I found a claim in this highly cited paper:
Pakes, A., & Pollard, D. (1989). Simulation and the asymptotics of optimization estimators. Econometrica: Journal of the Econometric Society, 1027-1057.
The claim appears in the proof of theorem 3.3 and is essentially the following:
(1?) If $f(x)$ is differentiable at $x_0$ with a derivative matrix $\Gamma$ of full rank, then there exists a $C > 0$ and a neighborhood $\mathcal{B}$ of $x_0$ such that, for every $x$ in $\mathcal{B}$,
$$ \| f(x) - f(x_0) \| \ge C \| x - x_0 \|$$
How do I prove this statement?
Any help would be very appreciated.
We have that $$f(x)-f(x_0)=f'_{x_0}\cdot(x-x_0)+\epsilon(x-x_0). $$ Therefore, $$\Vert f(x)-f(x_0)\Vert \geq \Vert f'_{x_0}\cdot(x-x_0)\Vert -\Vert\epsilon(x-x_0)\Vert.$$ It follows that $$\frac{\Vert f(x)-f(x_0)\Vert}{\Vert x-x_0\Vert} \geq \Vert f'_{x_0}\cdot\left(\frac{x-x_0}{{\Vert x-x_0\Vert} }\right)\Vert -\frac{\Vert\epsilon(x-x_0)\Vert}{{\Vert x-x_0\Vert} }.$$ Let $K:= \min_{x \in S^{n-1}} \Vert f'_{x_0}\cdot x\Vert$. This is greater than zero, since $f'_{x_0}$ is injective*. By taking a small enough neighbourhood of $x_0$, we can arrange it so that the last term on the right is smaller than $K/2$. Hence, $$\Vert f'_{x_0}\cdot\left(\frac{x-x_0}{{\Vert x-x_0\Vert} }\right)\Vert -\frac{\Vert\epsilon(x-x_0)\Vert}{{\Vert x-x_0\Vert} } \geq K-K/2 =K/2. $$ Finally, we get that $$\frac{\Vert f(x)-f(x_0)\Vert}{\Vert x-x_0\Vert} \geq K/2,$$ and letting $C:=K/2$ yields what we want.

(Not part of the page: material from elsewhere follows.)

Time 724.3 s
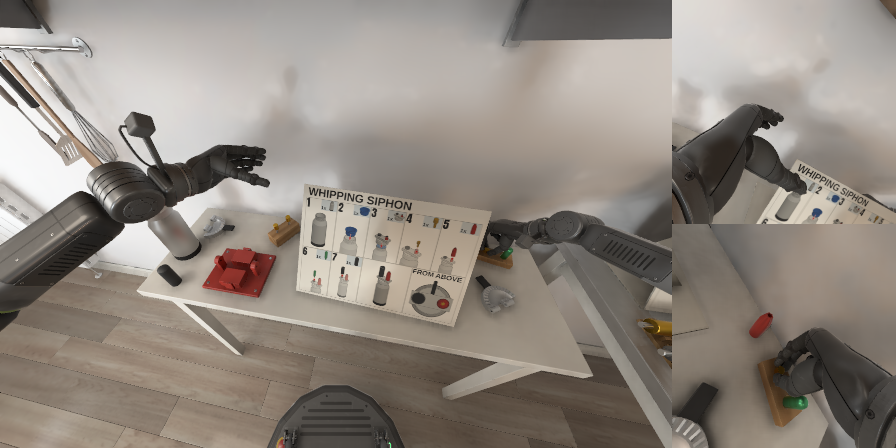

*If $f'_{x_0}$ is not injective, the result is not true. Indeed, the projection in the first argument $\pi: \mathbb{R}^n \to \mathbb{R}$ for $n>1$ provides a counter-example ($\pi(0,\cdots,0,1)=0$, and thus $\pi(0,\cdots,0,1)-\pi(0,\cdots,0,0)=0 < C \cdot 1$ for any $C>0$). This shows that you are probably under the assumption that $f: \mathbb{R}^n \to \mathbb{R}^m$ with $m \geq n$, so that "full rank" implies injective.
The idea (as usual) is that the function behaves like its derivative near the point $x_0$. If $f$ were linear, say $A: \mathbb{R}^n \to \mathbb{R}^m$, then we could directly pick $C:=K$. You may be more familiar with $\Vert A \Vert$, which is $\max$ instead of $\min$, but the concept is the same and we have $$\left(\min_{y \in S^{n-1}} \Vert A(y) \Vert \right) \Vert x-x_0\Vert \leq \Vert A(x-x_0) \Vert \leq \left(\max_{y \in S^{n-1}} \Vert A(y) \Vert\right) \Vert x-x_0\Vert.$$ We only need the left side for our purposes here, but following the right side would lead to concluding locally "Lipschitzness".
Since $f$ is not necessarily linear, we have to handle the term relating to the error $\epsilon$. The fact that it is $o(h)$ enables us to handle it just well, as we did above. Indeed, by refining a bit we can arrive at the conclusion that for every $c<1$, we have a neighbourhood such that $$\Vert f(x)-f(x_0)\Vert \geq cK\Vert x-x_0\Vert,$$ which says that we can make the inequality look as close to the linear case as possible, provided we are near enough $x_0$.